Queensland families, pensioners and students have nominated petrol price rises as the cruellest part of Tuesday night’s federal budget.
Their criticism adds to comments from Queensland’s Chamber of Commerce and Industry on Tuesday night that petrol prices rises in the “Jekyll and Hyde budget” would hit Queenslanders hardest because of the state's decentralised population.
Thirty-six year-old Brisbane IT manager, Tim Cridland, and his wife Susan have three young boys; Dominic 4, Patrick 6 and Owen 8.
Susan works 30 hours a week part-time for a call centre and while the two older boys are at school, their youngest Dominic is at kindergarten.
Their trips to and from school mean and work rising fuel costs will be the biggest impact on their family, Tim Cridland said.
“We have two cars, so it will hit us a fair bit because I have to travel a bit to get to work,” Tim Cridland said.
The change to Family Payment Part B – which will cut out at the combined family income of $100,000 and no longer at $150,000 – will affect their tax return.
“That will impact us because we do have two incomes and that will take us over $100,000,” he said.
However Mr Cridland said the family did not rely on the payment because of the irregular hours that Susan worked.
He said the $7 co-payment to visit the family doctor each time would affect them less than the rising petrol prices.
“We might have five visits per child per year, so that is $35 to $40 per child, per year,” he said.
“So that is $120 to $130 per year.”
He said restrictions on unemployment benefits for under 30s was a creeping issue that could hit young families.
“When I was 29, I was married with two kids – and I did actually lose my job when I was 28 for a couple of months,” he said.
“But if that had been in the middle of the global financial crisis, that could quite easily have been us.”
Ray Ferguson represents almost 600,000 Queensland pensioners and people living from their superannuation.
He said the while higher taxes on higher income earners was only temporary, the budget's impact on pensioners was permanent
“The heavy lifting for us goes on forever. The so-called heavy lifting for the top end of town – which I think is only 3 per cent of the population – is over in three years.”
Mr Ferguson said it would be pensioners who would bear the brunt of the $7 co-payments to visit their doctors.
He said the increase in the fuel excise would have a “huge impact” on pensioners and seniors living outside the inner city.
“The lack of public transport out there means they will have to use a car to get around and they are going to pay for it.”
Funding the aged care pension is Australia's single biggest expense, costing about $40 billion a year and the government needs to reduce the bill.
The retirement age will be lifted to 70 by 2035.
However Mr Ferguson said plans to link the aged care pension to inflation from September 2017, rather than a 27.7 per cent share of the average total male weekly earnings, would simply cut the real value of the aged care pension.
The single aged care pension is $751.80 per fortnight, while the couples’ pension is $566.60.
“We are just going to be a lot worse off,” he said.
He rejected suggestions the cost of providing aged care needed to restrained.
“This is a furphy,” he said.
“The aged pension under the current formula will only rise by 4 per cent next year. In fact welfare payments and health payments are growing less in relation to the overall expenditure in the budget.”
CPI is running at about 2.4 per cent.
Mr Ferguson said the decision to abolish the $850 a year Seniors Supplement would affect about 300,000 retirees.
“The Seniors supplement is to assist in paying utilities - rates, phone bills and things like that,” he said.
State governments and councils pay similar seniors supplements.
Students at an inner Brisbane share house said more expensive higher fuel, as well as the need to repay student loans earlier and at higher prices, would hit them hardest.
Fifth-year law student Charlotte Glab said students – who had limited incomes - were often forgotten as motorists.
“Of all the costs to re-introduce, extra petrol price rises was one thing that everything could agree on would impact them,” she said.

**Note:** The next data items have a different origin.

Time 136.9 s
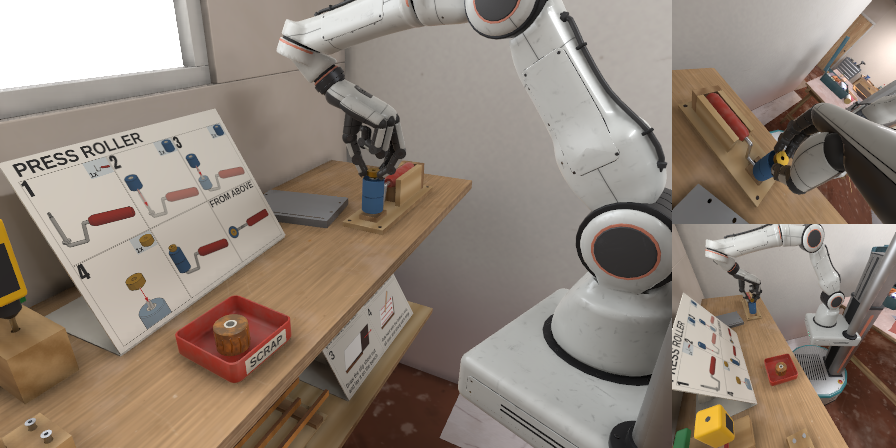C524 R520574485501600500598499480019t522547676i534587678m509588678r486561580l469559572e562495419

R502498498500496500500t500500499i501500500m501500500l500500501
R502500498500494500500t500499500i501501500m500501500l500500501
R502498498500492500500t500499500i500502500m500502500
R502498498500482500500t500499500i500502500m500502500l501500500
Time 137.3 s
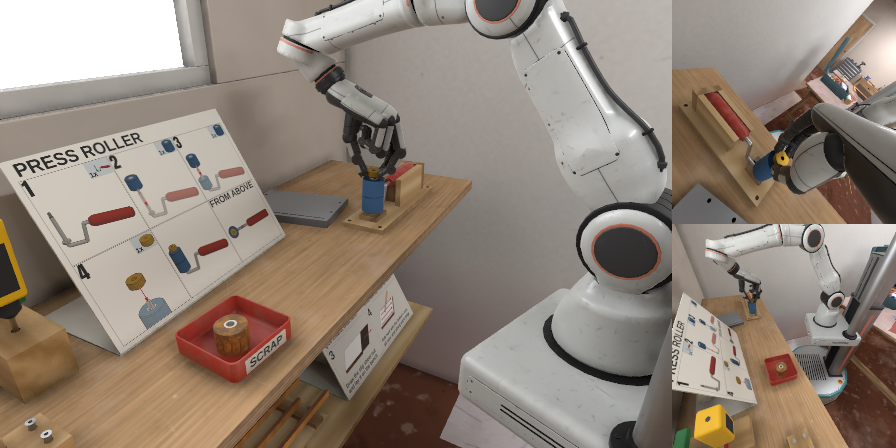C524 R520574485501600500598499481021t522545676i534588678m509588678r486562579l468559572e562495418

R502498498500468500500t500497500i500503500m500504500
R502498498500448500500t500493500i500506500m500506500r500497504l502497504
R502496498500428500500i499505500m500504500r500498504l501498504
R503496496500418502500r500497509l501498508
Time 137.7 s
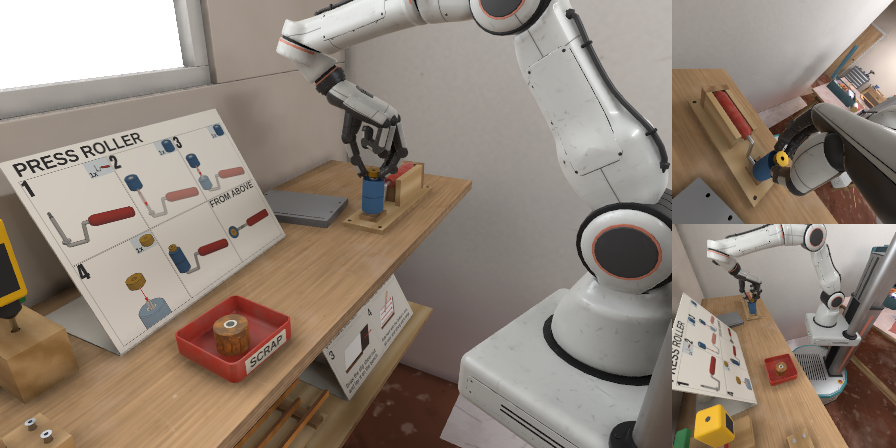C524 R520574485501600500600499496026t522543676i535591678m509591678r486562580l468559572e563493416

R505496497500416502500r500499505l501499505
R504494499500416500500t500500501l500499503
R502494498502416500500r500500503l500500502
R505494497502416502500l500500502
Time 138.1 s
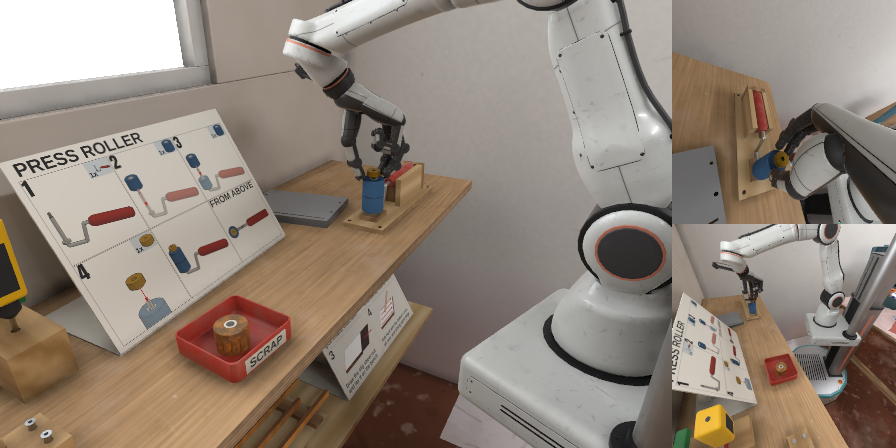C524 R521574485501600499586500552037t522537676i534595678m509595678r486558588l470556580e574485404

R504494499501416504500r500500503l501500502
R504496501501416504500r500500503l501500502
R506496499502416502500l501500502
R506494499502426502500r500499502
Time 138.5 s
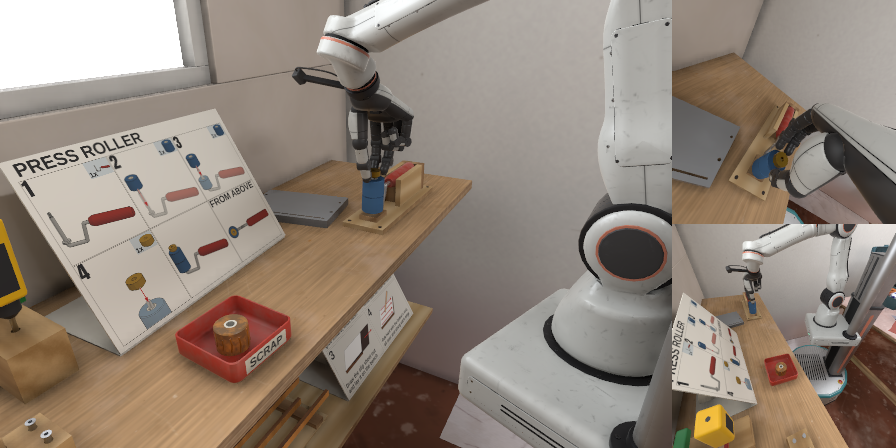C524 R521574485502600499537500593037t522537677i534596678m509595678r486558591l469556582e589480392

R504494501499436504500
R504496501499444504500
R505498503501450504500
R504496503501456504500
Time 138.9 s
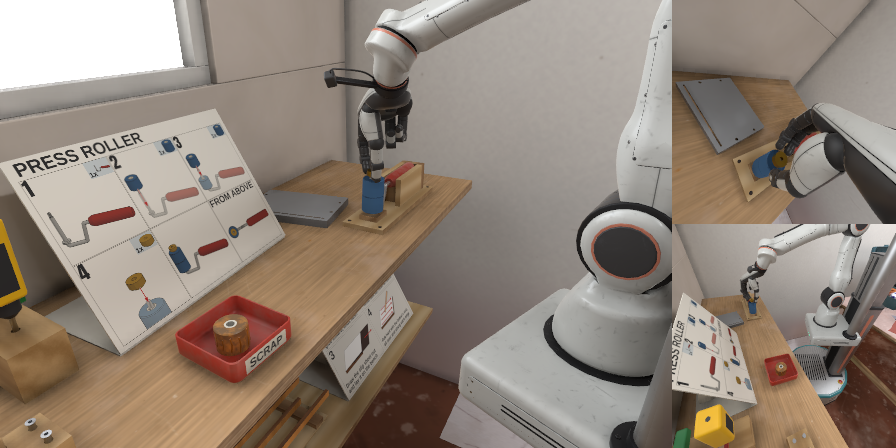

“It is students, pensioners - just everyone who can’t afford it.”
Ms Glab said the deregulation of university fees – letting individual universities set their own charges for courses – raised questions about access to university.
“Unfortunately tertiary education is becoming more a business,” she said.
“It’s more about money making than about learning.”
“So I am not surprised that the Coalition has raised the cap on fees.
“Students effectively have to pay more, pay it sooner and with more interest.”
Fourth-year marine biology student Peter Rankin said he was initially not perturbed by the changes until he learned he would have to pay $3690 each year extra for his doctorate from 2015.
Currently doctorate places are funded by universities, but students pay their own expenses.
“Now they are going to bring in that doctoral students will have to pay a certain amount.
“And for me, that just added an extra $12,000 - $3690 a year for three years,” Mr Rankin said.
“So that is an extra cost for people who have already done four years at university.”